Annual conference continues work on preserving, promoting languages
- Jeanelle Mandes | December 17, 2015
The main theme of the First Nations Language Keepers conference was the restoration of Indigenous languages and the effort of keeping it alive.
That is what Leo Gamble from Beardy’s and Okemasis First Nation took away from attending the two day conference held at the Saskatoon Inn on November 25-26th.
“It’s important to have these conferences to keep our languages alive for our young people to have a chance to learn the language(s),” he says. “There’s people like me that had parents had spoken their language but chosen not to teach their children. And I’m one of them.”
Gamble is hopeful that not only him but other people will learn the language as he says “there’s a responsibility to each of us to keep the language alive.”
Delegates had the opportunity to attend a variety of sessions with various keynote speakers that stressed the importance of Indigenous languages. To accommodate the high number of participants, the conference was divided up in different sessions with different guest speakers such as Zoe Hopkins, Glenda Abbott, and Kevin Tacan to name a few.
Gamble’s memorable guest speaker where he took away valuable information about languages was with Chris Scribe.
“What he shared in his presentation was that if the government and the churches can use education to take away our languages away, now that we have the power to educate our own people, we can use education to get the language back. That’s the biggest thing [from the conference] that came to mind for me is that we can use the education system to restore the language,” he adds.
Dorothy Myo, the president of the Saskatchewan Indian Cultural Centre (SICC), first organized the conference ten years ago and has kept it going on an annual basis to create more awareness on the seven Indigenous languages in Saskatchewan.
She says one of the goals of the event is for everyone to take in and exchange information with the delegates, presenters and keynote speakers who brought their own stories from their areas.
“We’re over 430 delegates this year so we’re kind of pushing it to the limits of capacity. [Every year] fluctuates around the 400 mark. Some of the participants and guest speakers travelled far as Yellowknife, Ontario, Alberta, South and North Dakota,” says Myo who is a fluent Cree speaker.

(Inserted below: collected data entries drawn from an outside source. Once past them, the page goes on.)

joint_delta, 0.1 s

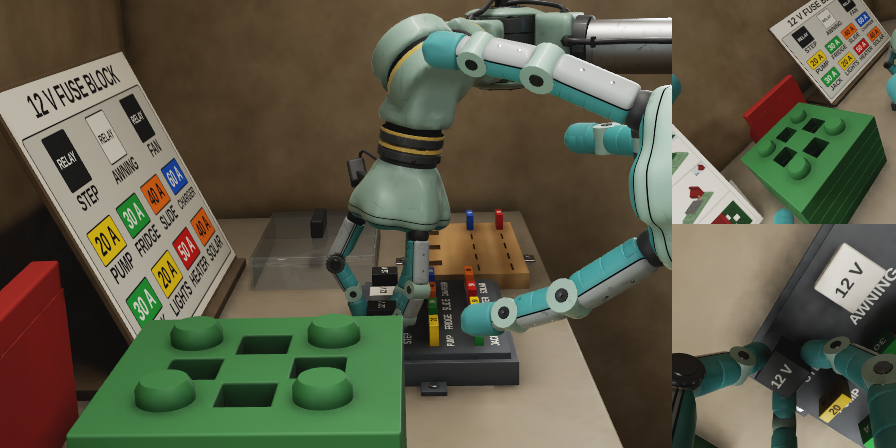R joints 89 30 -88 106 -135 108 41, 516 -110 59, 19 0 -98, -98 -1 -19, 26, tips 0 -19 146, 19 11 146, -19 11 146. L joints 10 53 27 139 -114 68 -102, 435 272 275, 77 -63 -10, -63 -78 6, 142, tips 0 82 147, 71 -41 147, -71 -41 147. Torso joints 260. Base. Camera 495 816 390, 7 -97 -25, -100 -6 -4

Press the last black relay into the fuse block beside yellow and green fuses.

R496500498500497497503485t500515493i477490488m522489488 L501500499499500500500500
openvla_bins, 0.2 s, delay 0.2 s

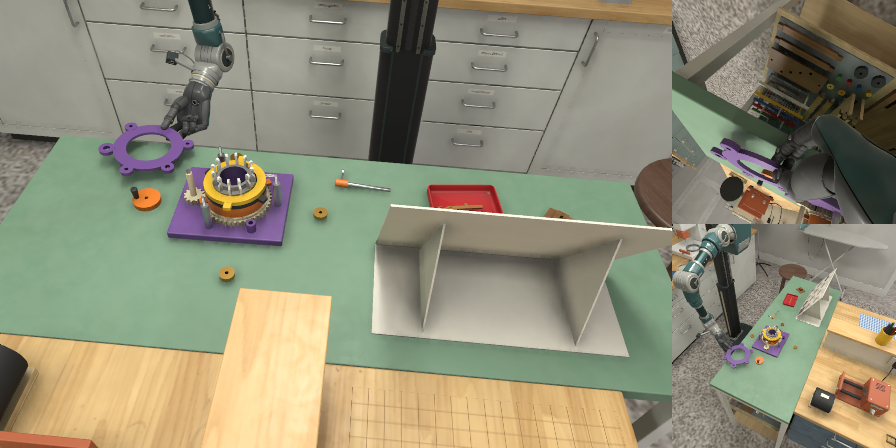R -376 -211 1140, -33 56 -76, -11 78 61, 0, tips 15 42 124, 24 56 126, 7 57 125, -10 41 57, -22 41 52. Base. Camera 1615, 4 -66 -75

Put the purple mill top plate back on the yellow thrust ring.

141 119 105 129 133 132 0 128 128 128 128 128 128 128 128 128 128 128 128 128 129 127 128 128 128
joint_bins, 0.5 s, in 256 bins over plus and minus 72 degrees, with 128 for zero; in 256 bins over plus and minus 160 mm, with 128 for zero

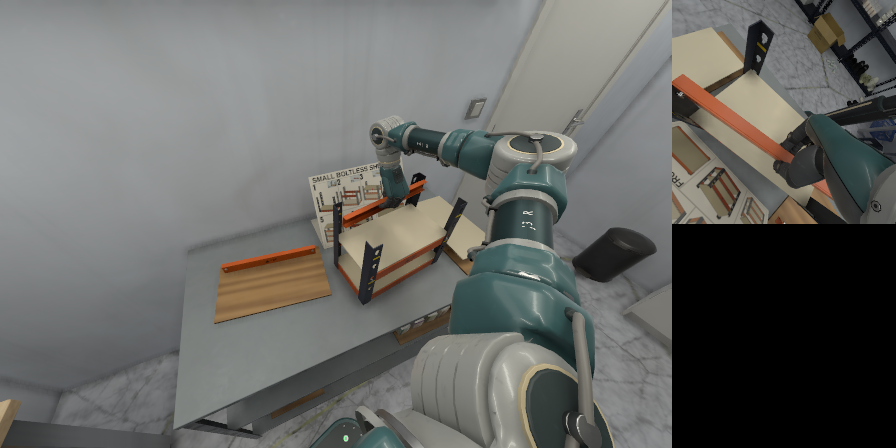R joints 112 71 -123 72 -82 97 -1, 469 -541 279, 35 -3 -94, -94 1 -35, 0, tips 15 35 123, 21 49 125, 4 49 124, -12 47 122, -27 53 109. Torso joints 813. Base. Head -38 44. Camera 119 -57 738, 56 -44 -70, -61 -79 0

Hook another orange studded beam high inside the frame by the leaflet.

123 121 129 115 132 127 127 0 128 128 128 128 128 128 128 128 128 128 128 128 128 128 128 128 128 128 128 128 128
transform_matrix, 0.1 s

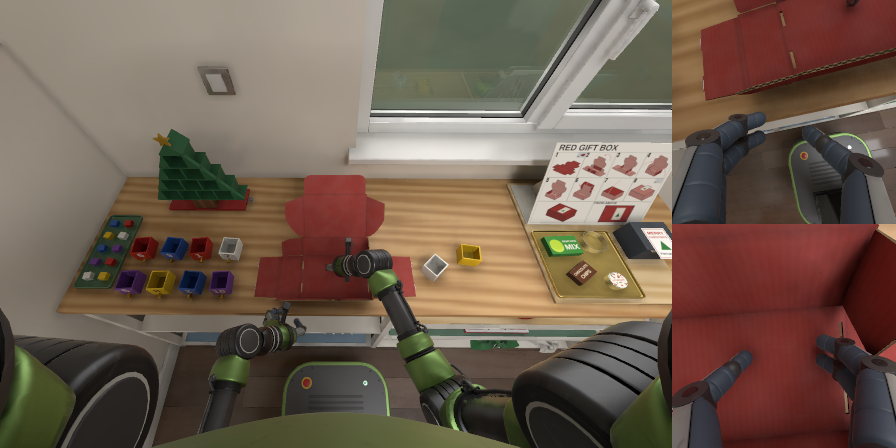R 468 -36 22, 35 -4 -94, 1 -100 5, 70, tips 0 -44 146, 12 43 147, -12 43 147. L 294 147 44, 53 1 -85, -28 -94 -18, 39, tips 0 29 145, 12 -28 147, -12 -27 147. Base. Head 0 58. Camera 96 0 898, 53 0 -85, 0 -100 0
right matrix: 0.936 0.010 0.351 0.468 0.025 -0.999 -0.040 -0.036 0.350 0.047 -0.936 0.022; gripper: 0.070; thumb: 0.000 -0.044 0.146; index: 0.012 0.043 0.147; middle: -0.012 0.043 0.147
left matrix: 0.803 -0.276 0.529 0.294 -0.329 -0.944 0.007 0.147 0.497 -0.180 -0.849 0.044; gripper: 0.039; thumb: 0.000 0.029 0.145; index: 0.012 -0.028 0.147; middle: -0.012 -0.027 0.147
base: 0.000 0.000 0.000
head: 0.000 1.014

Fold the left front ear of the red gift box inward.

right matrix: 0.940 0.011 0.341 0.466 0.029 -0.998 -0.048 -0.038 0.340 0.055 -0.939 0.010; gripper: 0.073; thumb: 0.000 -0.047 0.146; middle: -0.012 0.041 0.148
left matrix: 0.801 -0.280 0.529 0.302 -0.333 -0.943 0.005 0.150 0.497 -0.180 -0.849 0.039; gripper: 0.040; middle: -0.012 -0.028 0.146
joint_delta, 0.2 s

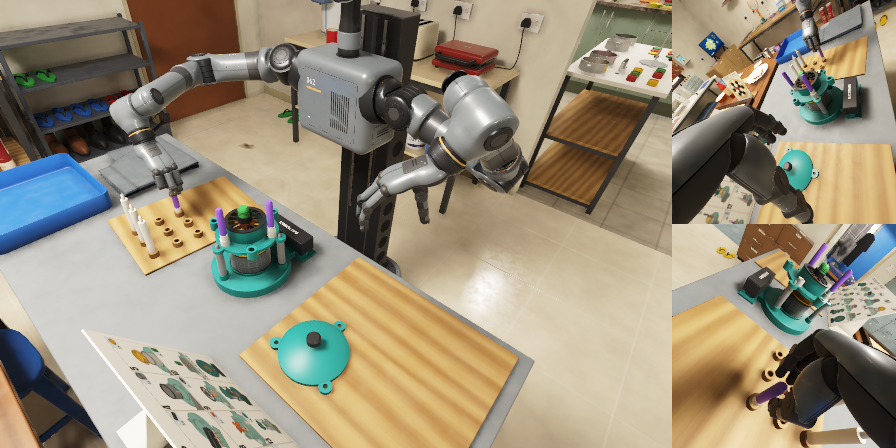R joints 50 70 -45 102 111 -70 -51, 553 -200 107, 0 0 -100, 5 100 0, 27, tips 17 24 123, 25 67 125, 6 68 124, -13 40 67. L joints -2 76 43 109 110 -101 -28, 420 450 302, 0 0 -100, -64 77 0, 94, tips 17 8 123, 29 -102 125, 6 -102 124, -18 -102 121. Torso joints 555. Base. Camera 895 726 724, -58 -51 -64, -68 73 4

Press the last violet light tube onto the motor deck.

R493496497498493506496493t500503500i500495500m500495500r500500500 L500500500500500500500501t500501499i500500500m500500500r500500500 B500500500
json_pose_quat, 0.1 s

This is the only First Nations language conference in Canada which makes the event unique with an amazing turnout each year. The SICC president points out how the Indigenous languages are slowly depleting and the mandate of this conference will stress the awareness of revitalizing the languages.
“We have a huge loss of our language as First Nations people and it’s declining rapidly. Many of our languages are endangered of being extinct,” she says.
Myo says in Saskatchewan, the Nakota language have very few speakers who are master speakers and they’re all plus 60 years of age.
“There’s different ways and models of preserving languages and that’s what people are looking at,” she says. “We have to go to the young people and we can’t wait for them to come to us to teach them the languages. It’s not going to happen.”
Myo says many people attend the conference each year to find new information of learning the languages and to discover different methodologies that people are using .
“However small you want to start in terms of learning your language, there’s hope for us to revitalize . In order to carry forward our culture and do the ceremonies, we need to know the language. That’s where our identity comes from,” she adds.
“I’m sure there are people who would love to be fluent in their language but they just don’t know where or how to begin. They can find that out here.”